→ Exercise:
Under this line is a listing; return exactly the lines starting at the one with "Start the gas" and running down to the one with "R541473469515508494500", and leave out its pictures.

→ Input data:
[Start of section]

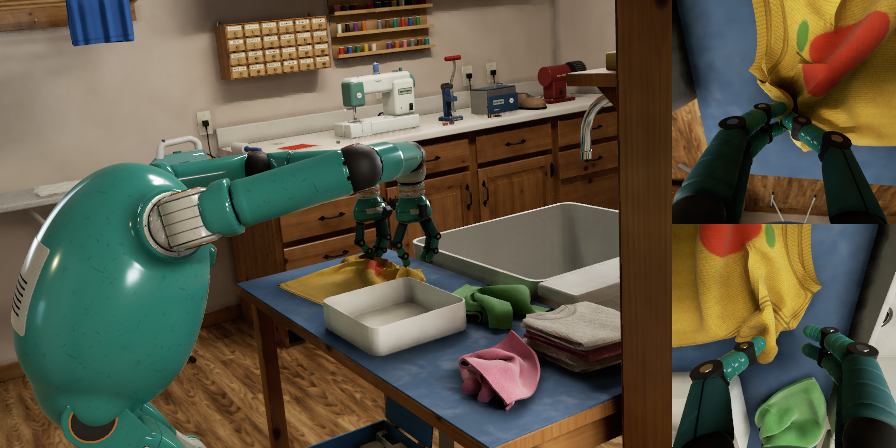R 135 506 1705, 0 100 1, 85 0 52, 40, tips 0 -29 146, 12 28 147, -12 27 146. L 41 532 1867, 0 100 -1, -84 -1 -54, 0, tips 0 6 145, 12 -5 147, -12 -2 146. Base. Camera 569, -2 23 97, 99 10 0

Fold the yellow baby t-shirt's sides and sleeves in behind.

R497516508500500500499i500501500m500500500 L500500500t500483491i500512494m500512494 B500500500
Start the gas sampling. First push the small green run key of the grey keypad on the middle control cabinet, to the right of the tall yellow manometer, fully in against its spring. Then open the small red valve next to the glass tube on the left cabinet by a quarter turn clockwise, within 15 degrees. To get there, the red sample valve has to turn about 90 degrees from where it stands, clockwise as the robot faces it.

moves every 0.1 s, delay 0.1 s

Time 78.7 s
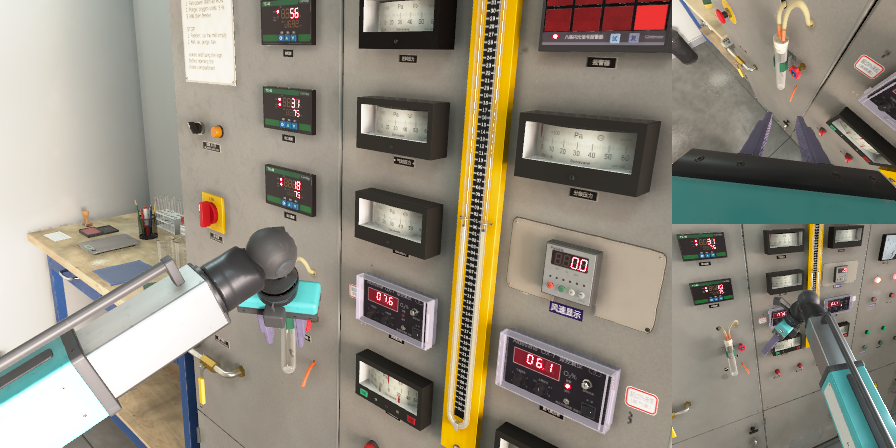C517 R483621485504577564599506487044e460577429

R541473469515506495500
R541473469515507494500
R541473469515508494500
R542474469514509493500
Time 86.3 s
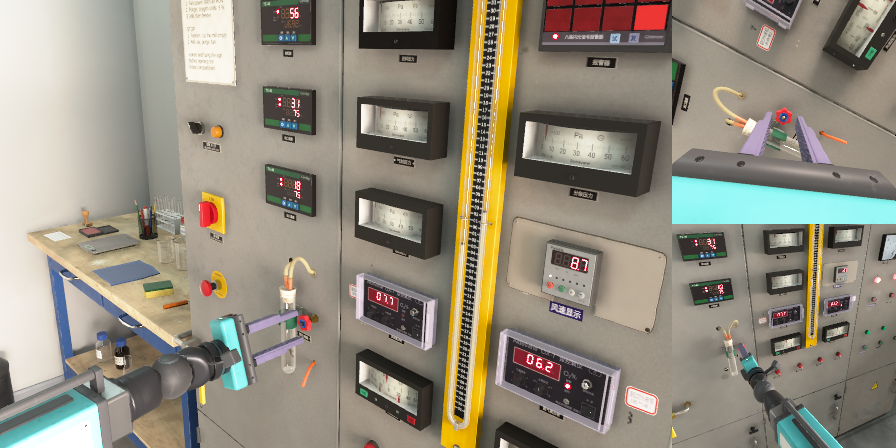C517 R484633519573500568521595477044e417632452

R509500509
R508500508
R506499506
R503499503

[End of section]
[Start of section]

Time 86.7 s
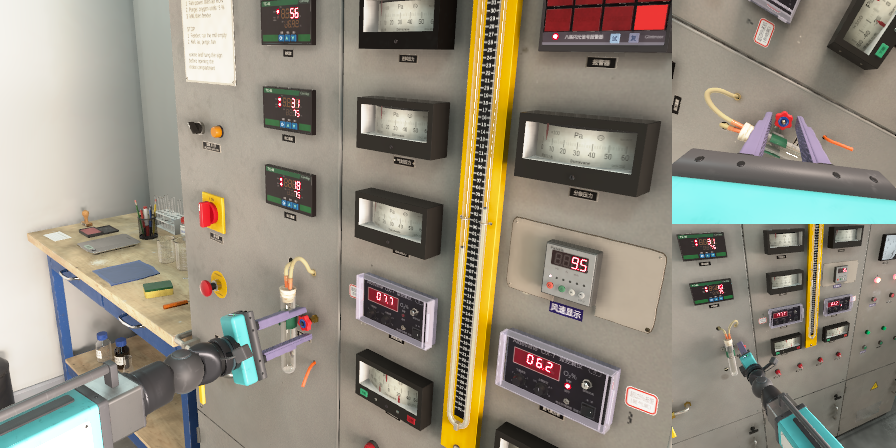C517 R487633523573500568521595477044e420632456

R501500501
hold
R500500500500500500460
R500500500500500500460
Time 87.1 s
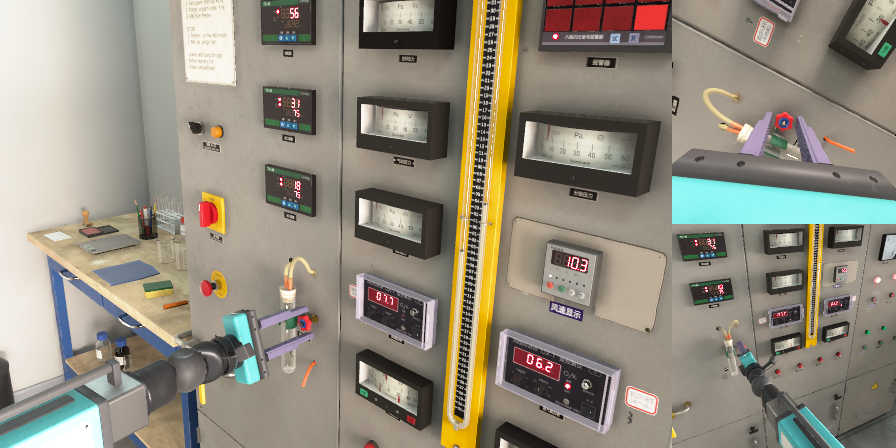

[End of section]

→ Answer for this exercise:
Start the gas sampling. First push the small green run key of the grey keypad on the middle control cabinet, to the right of the tall yellow manometer, fully in against its spring. Then open the small red valve next to the glass tube on the left cabinet by a quarter turn clockwise, within 15 degrees. To get there, the red sample valve has to turn about 90 degrees from where it stands, clockwise as the robot faces it.

moves every 0.1 s, delay 0.1 s

Time 78.7 s
C517 R483621485504577564599506487044e460577429

R541473469515506495500
R541473469515507494500
R541473469515508494500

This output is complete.